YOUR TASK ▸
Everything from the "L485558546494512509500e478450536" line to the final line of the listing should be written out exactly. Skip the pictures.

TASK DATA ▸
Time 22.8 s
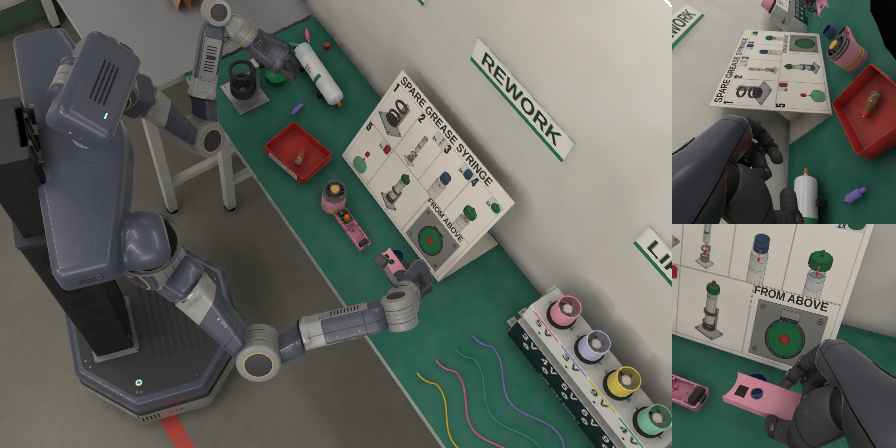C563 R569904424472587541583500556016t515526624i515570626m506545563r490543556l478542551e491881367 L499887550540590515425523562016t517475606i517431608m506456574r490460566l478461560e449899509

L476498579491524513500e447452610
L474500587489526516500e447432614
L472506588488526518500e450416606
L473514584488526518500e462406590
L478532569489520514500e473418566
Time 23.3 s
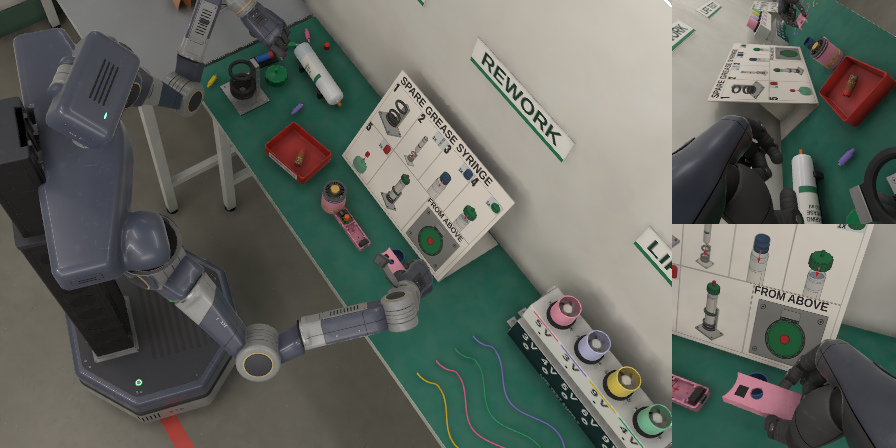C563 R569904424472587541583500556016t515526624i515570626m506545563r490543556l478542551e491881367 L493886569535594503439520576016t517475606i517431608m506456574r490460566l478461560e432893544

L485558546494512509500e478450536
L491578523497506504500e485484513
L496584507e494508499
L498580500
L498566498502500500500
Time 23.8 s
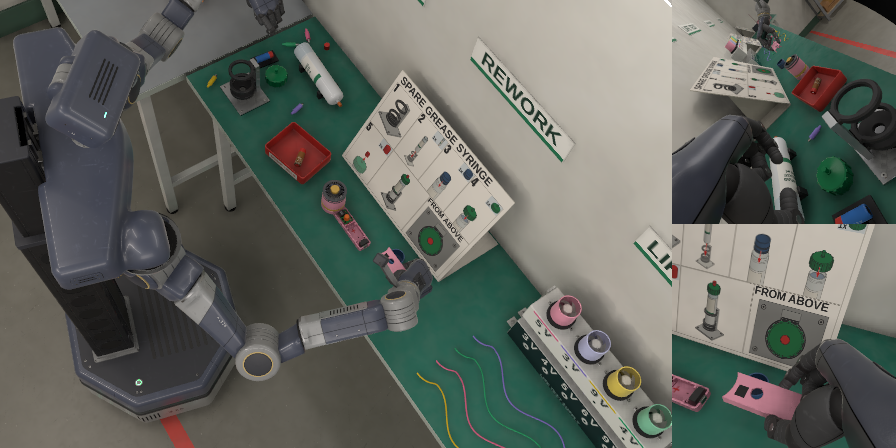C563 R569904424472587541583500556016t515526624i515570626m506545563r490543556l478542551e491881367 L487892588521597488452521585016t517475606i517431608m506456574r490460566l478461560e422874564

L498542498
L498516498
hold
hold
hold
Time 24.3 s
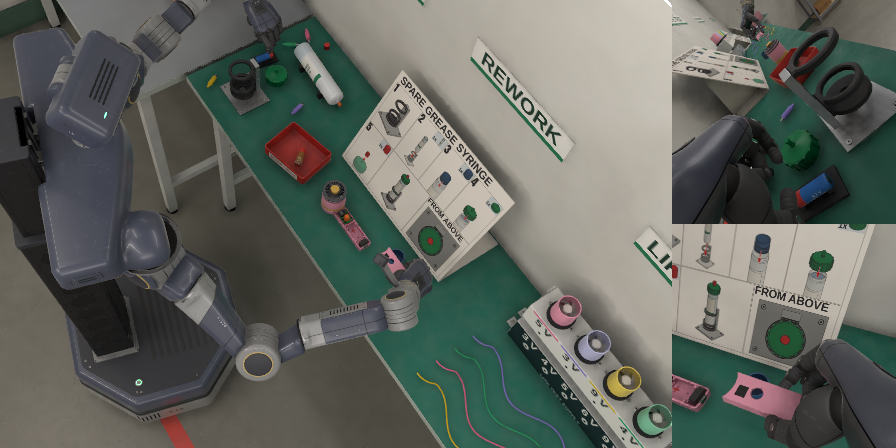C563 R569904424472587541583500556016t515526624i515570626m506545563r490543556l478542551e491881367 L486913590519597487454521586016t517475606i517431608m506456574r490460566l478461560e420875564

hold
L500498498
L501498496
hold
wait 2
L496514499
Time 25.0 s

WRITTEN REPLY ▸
L485558546494512509500e478450536
L491578523497506504500e485484513
L496584507e494508499
L498580500
L498566498502500500500
Time 23.8 s
C563 R569904424472587541583500556016t515526624i515570626m506545563r490543556l478542551e491881367 L487892588521597488452521585016t517475606i517431608m506456574r490460566l478461560e422874564

L498542498
L498516498
hold
hold
hold
Time 24.3 s
C563 R569904424472587541583500556016t515526624i515570626m506545563r490543556l478542551e491881367 L486913590519597487454521586016t517475606i517431608m506456574r490460566l478461560e420875564

hold
L500498498
L501498496
hold
wait 2
L496514499
Time 25.0 s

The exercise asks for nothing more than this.